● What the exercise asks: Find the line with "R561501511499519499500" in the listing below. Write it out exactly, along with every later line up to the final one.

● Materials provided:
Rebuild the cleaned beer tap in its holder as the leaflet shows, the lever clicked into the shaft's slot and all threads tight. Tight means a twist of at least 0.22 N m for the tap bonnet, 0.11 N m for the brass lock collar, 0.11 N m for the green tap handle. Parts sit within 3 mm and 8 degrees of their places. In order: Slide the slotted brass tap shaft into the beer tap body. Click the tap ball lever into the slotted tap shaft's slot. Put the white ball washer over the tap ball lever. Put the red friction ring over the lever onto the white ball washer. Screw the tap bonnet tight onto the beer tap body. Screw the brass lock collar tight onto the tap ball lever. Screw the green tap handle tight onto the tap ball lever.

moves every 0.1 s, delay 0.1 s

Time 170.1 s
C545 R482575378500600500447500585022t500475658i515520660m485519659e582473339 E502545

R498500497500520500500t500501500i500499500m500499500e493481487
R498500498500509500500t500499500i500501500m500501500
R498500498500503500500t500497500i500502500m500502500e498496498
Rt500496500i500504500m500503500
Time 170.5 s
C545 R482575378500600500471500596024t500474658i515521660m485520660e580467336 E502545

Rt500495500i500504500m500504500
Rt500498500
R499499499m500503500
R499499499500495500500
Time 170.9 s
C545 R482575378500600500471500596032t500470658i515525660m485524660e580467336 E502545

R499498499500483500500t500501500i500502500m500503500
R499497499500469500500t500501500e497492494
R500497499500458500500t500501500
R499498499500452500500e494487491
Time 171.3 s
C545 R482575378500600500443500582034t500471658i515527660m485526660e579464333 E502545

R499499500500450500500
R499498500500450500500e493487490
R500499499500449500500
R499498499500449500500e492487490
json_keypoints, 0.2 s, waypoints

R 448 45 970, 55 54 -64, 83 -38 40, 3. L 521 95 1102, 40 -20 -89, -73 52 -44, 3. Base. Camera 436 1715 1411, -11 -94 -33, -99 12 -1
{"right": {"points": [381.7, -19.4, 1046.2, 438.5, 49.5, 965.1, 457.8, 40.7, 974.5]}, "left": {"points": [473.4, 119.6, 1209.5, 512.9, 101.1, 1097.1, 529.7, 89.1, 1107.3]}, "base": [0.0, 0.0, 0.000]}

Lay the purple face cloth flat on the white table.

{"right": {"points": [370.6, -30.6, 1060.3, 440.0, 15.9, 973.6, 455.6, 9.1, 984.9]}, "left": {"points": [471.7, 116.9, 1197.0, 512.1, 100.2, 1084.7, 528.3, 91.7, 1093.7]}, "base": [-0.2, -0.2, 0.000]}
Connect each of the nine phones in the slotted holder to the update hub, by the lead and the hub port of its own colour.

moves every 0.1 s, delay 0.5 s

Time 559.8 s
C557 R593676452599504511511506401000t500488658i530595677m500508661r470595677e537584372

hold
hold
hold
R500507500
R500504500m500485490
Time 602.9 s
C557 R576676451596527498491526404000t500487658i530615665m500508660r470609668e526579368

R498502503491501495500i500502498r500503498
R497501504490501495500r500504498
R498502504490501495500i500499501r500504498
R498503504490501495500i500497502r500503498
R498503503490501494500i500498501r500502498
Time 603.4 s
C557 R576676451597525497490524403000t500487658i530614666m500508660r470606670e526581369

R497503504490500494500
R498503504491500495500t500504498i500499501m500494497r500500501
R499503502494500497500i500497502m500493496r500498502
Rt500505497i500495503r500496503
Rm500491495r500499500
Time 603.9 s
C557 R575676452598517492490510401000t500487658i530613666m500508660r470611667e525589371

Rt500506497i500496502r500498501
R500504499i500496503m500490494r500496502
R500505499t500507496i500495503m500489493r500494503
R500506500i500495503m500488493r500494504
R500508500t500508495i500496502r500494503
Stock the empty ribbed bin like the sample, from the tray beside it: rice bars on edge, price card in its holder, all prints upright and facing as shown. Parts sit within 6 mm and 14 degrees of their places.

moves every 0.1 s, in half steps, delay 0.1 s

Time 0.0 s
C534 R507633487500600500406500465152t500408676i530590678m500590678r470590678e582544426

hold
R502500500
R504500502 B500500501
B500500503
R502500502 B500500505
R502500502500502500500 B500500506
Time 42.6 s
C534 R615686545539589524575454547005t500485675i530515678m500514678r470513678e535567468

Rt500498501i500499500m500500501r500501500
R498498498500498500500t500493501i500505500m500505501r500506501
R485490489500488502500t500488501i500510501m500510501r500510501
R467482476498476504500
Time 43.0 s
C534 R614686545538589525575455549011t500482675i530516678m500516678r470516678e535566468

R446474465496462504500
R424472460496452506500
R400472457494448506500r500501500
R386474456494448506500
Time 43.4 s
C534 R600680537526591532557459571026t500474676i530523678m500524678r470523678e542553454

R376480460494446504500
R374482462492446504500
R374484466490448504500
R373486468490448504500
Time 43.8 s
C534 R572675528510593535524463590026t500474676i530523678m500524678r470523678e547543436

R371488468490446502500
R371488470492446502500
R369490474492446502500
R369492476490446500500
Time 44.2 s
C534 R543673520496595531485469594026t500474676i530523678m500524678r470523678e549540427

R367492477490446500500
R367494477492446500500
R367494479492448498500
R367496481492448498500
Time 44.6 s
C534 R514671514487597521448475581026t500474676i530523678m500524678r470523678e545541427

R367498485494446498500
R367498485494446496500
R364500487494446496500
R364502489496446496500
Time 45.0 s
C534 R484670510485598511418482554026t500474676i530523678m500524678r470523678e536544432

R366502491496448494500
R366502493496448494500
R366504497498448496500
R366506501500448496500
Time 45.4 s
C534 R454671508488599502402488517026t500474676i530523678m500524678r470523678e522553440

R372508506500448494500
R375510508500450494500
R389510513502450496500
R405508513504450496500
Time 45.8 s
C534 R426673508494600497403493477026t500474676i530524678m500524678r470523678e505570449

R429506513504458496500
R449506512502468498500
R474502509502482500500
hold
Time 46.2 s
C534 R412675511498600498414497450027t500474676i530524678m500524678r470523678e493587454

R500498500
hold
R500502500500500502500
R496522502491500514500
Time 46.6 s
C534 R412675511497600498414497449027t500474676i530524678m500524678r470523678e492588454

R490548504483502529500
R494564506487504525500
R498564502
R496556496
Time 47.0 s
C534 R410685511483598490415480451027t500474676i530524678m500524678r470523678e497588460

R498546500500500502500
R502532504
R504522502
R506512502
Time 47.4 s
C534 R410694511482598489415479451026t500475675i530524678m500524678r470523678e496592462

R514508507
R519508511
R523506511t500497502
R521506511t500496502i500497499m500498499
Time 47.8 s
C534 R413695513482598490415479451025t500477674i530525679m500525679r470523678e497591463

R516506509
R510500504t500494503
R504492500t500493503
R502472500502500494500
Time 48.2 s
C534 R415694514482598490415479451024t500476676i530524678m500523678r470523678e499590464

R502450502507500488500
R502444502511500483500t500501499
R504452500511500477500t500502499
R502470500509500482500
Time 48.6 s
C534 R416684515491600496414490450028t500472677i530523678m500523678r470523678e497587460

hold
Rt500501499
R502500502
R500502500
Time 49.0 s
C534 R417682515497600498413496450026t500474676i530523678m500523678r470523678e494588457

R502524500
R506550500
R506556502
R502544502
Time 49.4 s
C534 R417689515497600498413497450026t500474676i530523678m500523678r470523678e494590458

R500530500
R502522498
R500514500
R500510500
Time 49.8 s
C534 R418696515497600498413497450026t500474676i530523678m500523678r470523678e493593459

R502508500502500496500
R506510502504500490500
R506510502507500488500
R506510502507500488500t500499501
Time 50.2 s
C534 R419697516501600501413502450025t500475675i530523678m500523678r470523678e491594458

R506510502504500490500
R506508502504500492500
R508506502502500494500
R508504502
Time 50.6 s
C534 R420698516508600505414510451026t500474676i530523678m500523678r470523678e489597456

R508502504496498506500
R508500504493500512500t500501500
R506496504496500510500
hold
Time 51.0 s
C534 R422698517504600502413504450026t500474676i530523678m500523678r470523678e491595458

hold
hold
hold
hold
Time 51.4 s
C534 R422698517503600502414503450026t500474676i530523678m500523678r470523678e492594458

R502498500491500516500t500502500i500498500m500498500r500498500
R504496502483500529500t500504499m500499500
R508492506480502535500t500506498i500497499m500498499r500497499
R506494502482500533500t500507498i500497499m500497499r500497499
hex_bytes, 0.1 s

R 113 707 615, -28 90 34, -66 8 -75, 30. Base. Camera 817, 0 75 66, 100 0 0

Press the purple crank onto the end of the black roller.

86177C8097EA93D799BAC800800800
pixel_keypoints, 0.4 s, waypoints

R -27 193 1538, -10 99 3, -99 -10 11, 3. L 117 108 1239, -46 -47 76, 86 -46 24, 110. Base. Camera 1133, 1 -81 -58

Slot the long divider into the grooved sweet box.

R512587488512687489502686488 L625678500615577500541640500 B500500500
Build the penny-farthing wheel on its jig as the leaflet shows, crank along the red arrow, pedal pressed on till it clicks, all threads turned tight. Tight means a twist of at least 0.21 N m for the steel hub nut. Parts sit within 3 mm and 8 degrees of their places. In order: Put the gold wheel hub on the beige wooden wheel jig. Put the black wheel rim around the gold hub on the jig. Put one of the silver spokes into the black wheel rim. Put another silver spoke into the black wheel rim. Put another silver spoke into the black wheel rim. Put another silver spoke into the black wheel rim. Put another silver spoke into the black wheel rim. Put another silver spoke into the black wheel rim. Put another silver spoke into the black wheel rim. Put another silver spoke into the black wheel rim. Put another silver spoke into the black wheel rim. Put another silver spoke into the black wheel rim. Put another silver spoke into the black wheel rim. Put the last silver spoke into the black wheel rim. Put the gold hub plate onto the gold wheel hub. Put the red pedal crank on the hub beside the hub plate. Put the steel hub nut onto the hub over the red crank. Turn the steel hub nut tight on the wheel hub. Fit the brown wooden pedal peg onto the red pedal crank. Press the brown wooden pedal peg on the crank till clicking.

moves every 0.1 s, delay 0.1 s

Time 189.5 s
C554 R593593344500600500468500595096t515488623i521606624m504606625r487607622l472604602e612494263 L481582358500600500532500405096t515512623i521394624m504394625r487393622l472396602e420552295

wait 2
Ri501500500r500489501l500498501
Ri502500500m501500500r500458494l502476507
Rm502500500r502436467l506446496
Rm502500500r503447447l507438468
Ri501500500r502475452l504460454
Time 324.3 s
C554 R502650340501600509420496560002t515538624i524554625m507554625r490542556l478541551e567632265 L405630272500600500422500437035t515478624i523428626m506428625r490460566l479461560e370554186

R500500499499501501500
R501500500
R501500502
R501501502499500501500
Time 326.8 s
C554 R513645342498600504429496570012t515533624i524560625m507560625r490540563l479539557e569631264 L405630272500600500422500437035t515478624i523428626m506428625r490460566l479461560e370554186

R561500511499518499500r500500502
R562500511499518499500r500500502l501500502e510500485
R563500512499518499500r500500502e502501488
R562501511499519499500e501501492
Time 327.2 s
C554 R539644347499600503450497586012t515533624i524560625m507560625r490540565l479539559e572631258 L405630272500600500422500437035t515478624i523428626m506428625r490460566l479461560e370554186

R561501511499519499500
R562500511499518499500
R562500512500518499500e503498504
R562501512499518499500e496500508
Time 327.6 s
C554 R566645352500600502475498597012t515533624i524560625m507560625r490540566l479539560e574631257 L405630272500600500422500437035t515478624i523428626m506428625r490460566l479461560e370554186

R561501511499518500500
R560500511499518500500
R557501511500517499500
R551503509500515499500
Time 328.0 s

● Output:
R561501511499519499500
R562500511499518499500
R562500512500518499500e503498504
R562501512499518499500e496500508
Time 327.6 s
C554 R566645352500600502475498597012t515533624i524560625m507560625r490540566l479539560e574631257 L405630272500600500422500437035t515478624i523428626m506428625r490460566l479461560e370554186

R561501511499518500500
R560500511499518500500
R557501511500517499500
R551503509500515499500
Time 328.0 s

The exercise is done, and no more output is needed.